China is well on the way to becoming the electric vehicle (EV) leader in a hyper-competitive market, after it announced plans last year to phase out production and sales of fossil fuel cars.
Between the manufacture of 24.8 million cars in 2017 alone, and its recent efforts to improve its environmental scorecard, China is asserting its dominance in the automobile manufacturing space, with a few infrastructure roadblocks along the way.
The competitive EV market – dominated by China, Japan, the United States and Europe – is centred around the development of CASE technologies – an acronym derived from the words
“connected”, ”autonomous”, “shared and services” and “electric”. But aside from producing high-quality vehicles, there is a critical need for societies to produce the necessary infrastructure for these “connected” EVs to reach their full potential.
While the Chinese government has introduced generous subsidies for EV customers, and imposed new industry guidelines, one of the central barriers to the proliferation of EVs in China is the supply of charging infrastructure. Given China’s vast landscape, an insufficient number of public charging stations makes it difficult for travellers to plan long journeys, discouraging consumers from shifting from fossil fuels just yet.
That is why China has committed to the mass development of charging stations, which numbered 214,000 by the end of 2017 and should expand to 500,000 by 2020. Once there are enough charging stations spread out across the country the popularity of electric vehicles is expected to rise in parallel. Countries that achieve the competitive edge in charging infrastructure will be better positioned to encourage the adoption of EVs.
Closer to home, the Electric Vehicle Association of Thailand (EVAT), has said that Thailand’s current EV take-up rate is insufficient, but the market is expanding. EVAT expects the rising popularity of plug-in hybrid electric vehicles (PHEV) to create more demand for charging stations in metropolitan and urban areas. While there were no charging stations in 2015, there are almost 200 stations in Bangkok today, developed by private firms and supported by government subsidies.

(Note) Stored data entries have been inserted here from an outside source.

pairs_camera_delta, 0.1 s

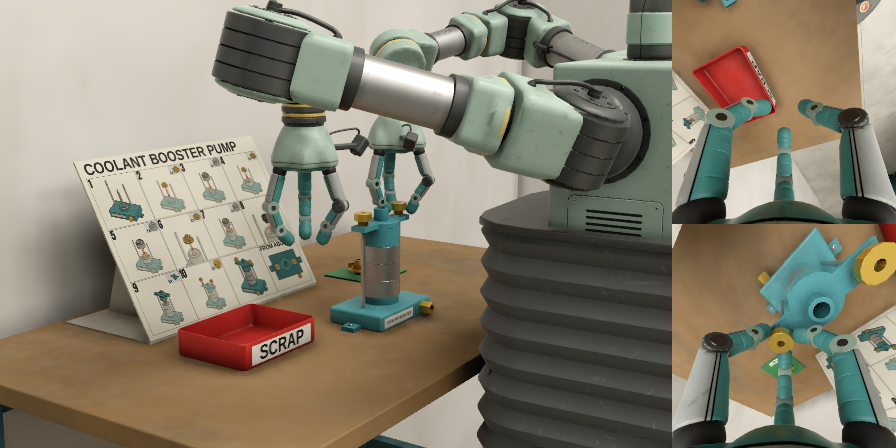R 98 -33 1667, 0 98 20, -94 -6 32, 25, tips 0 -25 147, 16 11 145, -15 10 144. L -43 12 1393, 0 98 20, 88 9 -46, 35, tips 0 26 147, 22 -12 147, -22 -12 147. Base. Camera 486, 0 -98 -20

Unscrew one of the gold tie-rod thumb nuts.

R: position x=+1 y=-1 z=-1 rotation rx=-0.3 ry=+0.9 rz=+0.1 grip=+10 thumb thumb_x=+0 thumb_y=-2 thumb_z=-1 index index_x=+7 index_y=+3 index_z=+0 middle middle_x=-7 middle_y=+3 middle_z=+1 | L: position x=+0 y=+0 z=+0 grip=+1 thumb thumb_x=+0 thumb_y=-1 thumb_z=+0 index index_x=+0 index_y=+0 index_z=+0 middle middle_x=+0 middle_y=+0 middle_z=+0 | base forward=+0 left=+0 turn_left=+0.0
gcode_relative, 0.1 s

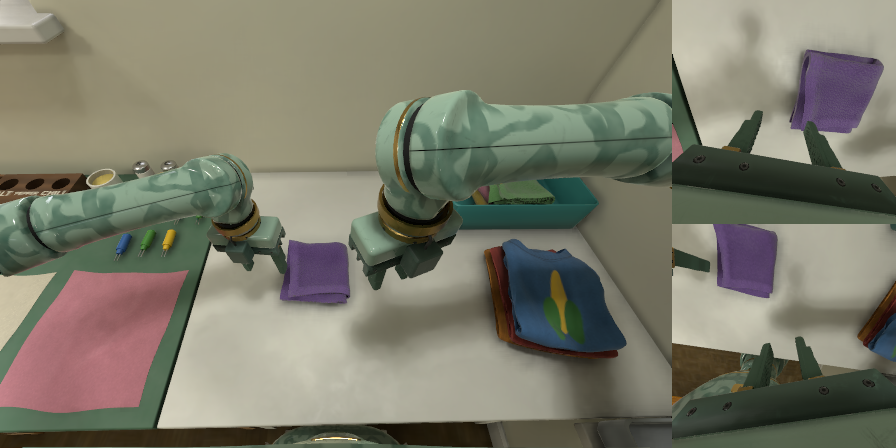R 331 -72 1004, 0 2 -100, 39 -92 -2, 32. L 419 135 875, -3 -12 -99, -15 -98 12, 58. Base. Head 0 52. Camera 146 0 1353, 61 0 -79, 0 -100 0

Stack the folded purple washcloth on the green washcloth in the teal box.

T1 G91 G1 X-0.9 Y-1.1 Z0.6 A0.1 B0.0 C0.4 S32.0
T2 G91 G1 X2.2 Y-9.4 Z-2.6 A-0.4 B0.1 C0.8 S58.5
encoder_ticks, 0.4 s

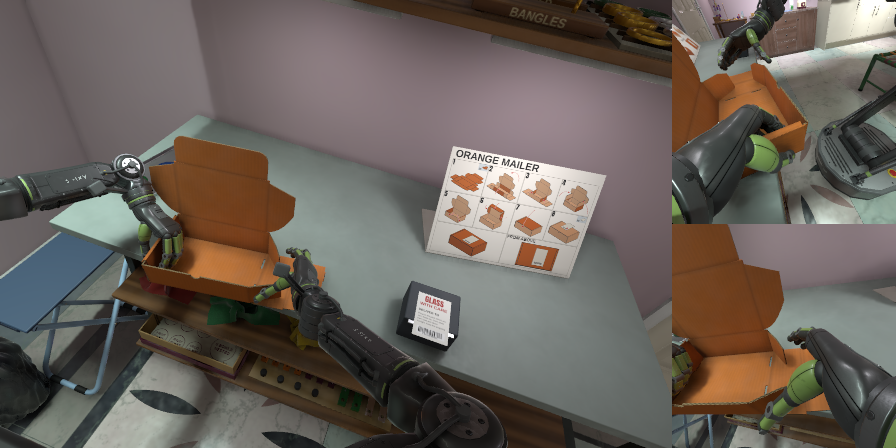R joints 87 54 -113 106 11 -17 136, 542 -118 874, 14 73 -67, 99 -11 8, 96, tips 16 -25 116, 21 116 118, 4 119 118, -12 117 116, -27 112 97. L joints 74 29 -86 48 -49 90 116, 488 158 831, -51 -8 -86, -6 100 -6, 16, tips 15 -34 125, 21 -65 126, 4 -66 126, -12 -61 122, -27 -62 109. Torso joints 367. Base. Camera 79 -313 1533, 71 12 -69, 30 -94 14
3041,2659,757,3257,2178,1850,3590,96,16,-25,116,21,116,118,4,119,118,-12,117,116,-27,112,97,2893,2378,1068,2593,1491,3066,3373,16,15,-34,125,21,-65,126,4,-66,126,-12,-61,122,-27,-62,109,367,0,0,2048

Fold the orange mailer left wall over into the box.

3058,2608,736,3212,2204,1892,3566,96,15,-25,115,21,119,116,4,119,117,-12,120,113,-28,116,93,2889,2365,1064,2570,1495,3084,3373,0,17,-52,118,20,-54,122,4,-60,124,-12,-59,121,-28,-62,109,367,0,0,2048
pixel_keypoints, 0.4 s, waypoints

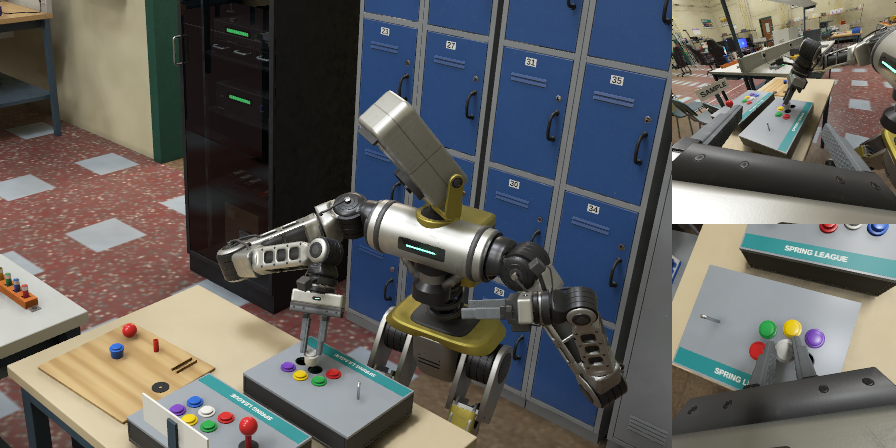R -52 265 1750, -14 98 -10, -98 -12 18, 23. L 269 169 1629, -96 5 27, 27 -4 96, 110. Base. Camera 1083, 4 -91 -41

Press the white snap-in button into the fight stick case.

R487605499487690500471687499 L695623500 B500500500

Considering the cost of installing a normal charging station is Bt300,000 and a quick-charging one is Bt2.5 million, it makes sense that the Energy Policy and Planning Office (Eppo) has given Bt42.53 million to state-owned enterprises, government agencies and private companies to aid in the development of public charging stations.
It will take a concerted effort between the Thai public and private sectors to develop an extensive EV charging network, but China clearly expects such investment will pay dividends in the future.